We used to have a wooden closet door with a section of wood grain that looked like Jesus holding his arms up. In retrospect, I should have contacted The Vatican and the press, and cashed in!

@Fred Ciampi,
I think we should revisit that Panama Canal idea, but perhaps test the theory elsewhere as to not harm Panamanians. I’d suggest we make a Tehran Canal for starters.

@John the Econ,
Macron has a plastic watch? Wow. Matches his plastic personality. But it’s recycled, right? That just means it cost more than a virgin plastic watch. It will still clog up a landfill one day.

Colby Muenster said...

Oh.... forgot.
@Geoff King,
Who knows? After all, George Bush steered Katrina directly at New Orleans, right?

NVRick said...

The suggestions for canal construction and hurricane diversion are things have thought about.
HOWEVER, in my scenario, I remembered the non-atomic MOAB that turned a mountain into a molehill.
I'm certain that the propeller heads could design a monster bomb that could have the directional ability to disrupt the vortex.

John the Econ said...

Filed under "Why is no one surprised?":

FBI studies two broken cameras outside cell where Epstein died

Not one, but "Two cameras that malfunctioned outside the jail cell where financier Jeffrey Epstein died as he awaited trial on sex-trafficking charges have been sent to an FBI crime lab for examination, a law enforcement source told Reuters."
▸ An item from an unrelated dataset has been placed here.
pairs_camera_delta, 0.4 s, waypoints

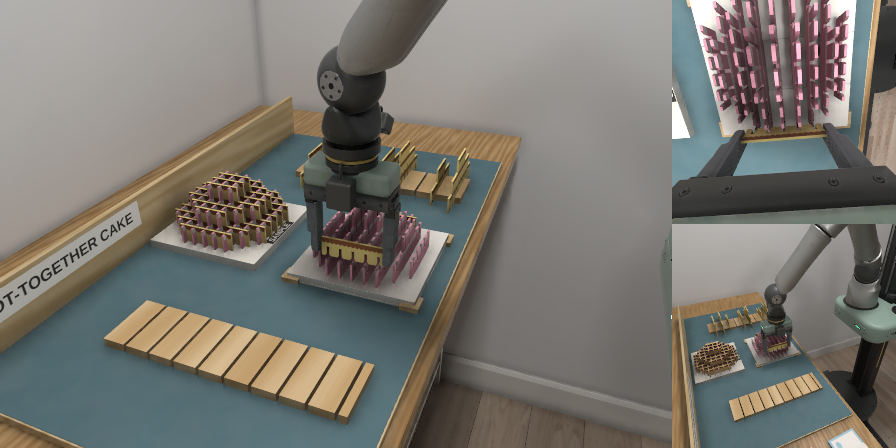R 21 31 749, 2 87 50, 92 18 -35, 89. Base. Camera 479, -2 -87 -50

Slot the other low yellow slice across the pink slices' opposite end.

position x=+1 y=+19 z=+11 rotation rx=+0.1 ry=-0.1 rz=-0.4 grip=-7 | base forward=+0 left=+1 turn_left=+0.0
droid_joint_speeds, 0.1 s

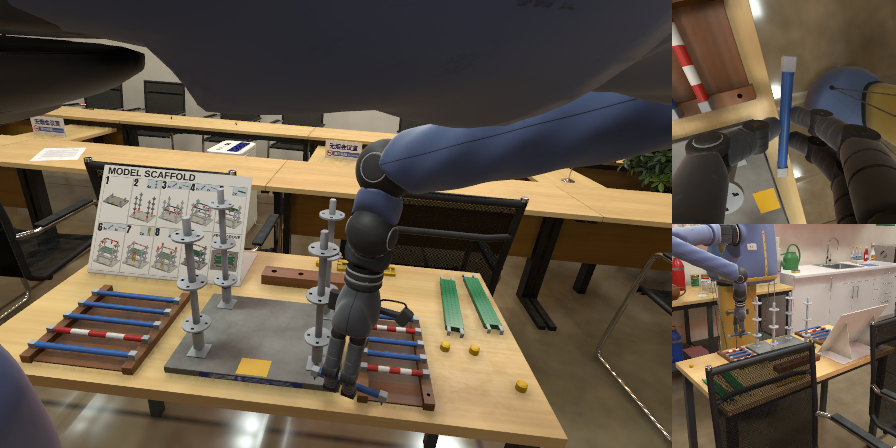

The world's most predicted suicide, the most predicted lack of evidence thereof, and of course will be followed up by the most predicted investigation that will predictably come to the most predicted inconclusion.

DougM said...

When you have to dig that hard to uncover a Nazi connection,
it's mine furor

(yeah, sorry, but you started it)

Rod said...

And Comey skips prosecution. The system is rotten the core and out the other side.

Drew458 said...

I have no idea who your model is for Lefty Lucy, but I think she's rather cute.